Humanism, in all it’s permutations, has produced more misery death and destruction than all the religious wars, plagues, pestilence and natural disasters combined.
The irony is that the ‘human intellect’ always seems to blind itself to the lessons of the past and convince itself, ‘we got it right this time.’ [Kind of like Wiley Coyote]
But the human intellect never does not get it right, and it never will get it right, because humans are stupid, no matter how intelligent they are.
Humanists are hellbent to drive the bus over the cliff. I am not willing be a fellow traveler.
Thelma and Louise and the jew hating muslim extremists who flew the passenger planes into the twin towers have provided us with examples of what happens when zealots who wrongly believe they know better than anyone else seize control of the ship of state. [History is replete with examples.]
“Would you have a problem if an employee of the government school taught your children christianity was wrong or bad?”
Yes, I would. (that’s my job) (joking again. But I really would object to a teacher speaking ill of Christianity, and I’m sure it happens from time to time.)
“Would you have a problem if an employee of the government schools system contrasted the homosexual lifestyle with the christian lifestyle?”

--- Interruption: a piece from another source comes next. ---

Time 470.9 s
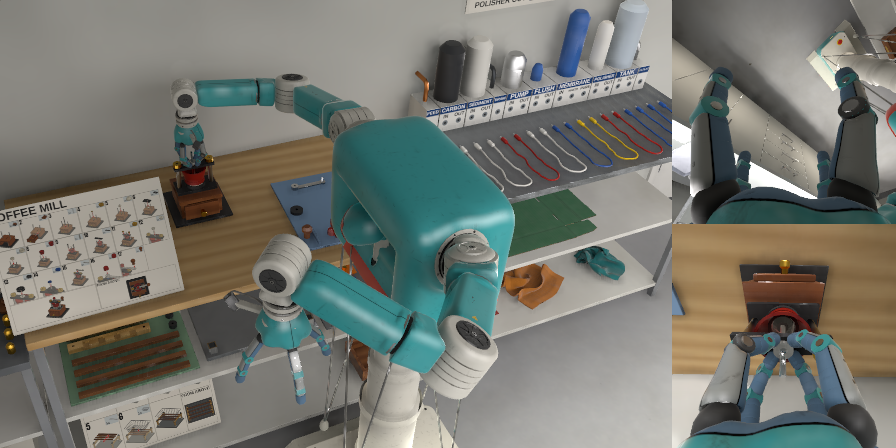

Yes. And although I know what you mean (I think) there is no “homosexual lifestyle.” I would tend to think there is not “christian lifestyle” either, but I really don’t know.
“It seems to me you have made homosexuality sacorsanct, but on the other hand you have said it is alright to speak ill of religion in general and christianity specifically, even to the point of censorship and exclusion.”
I’m offended by the ramped up attacks on homosexuality, but I don’t hold the topic sacrosanct. I do think it’s perfectly fine to speak ill of religion and Christianity specifically. I cannot explain my reasons without violating Jill’s rules. I do not, as stated above, think it’s appropriate for teachers to do so, at least in a public school. If a private humanist school were established, I suppose they could do it all they wanted.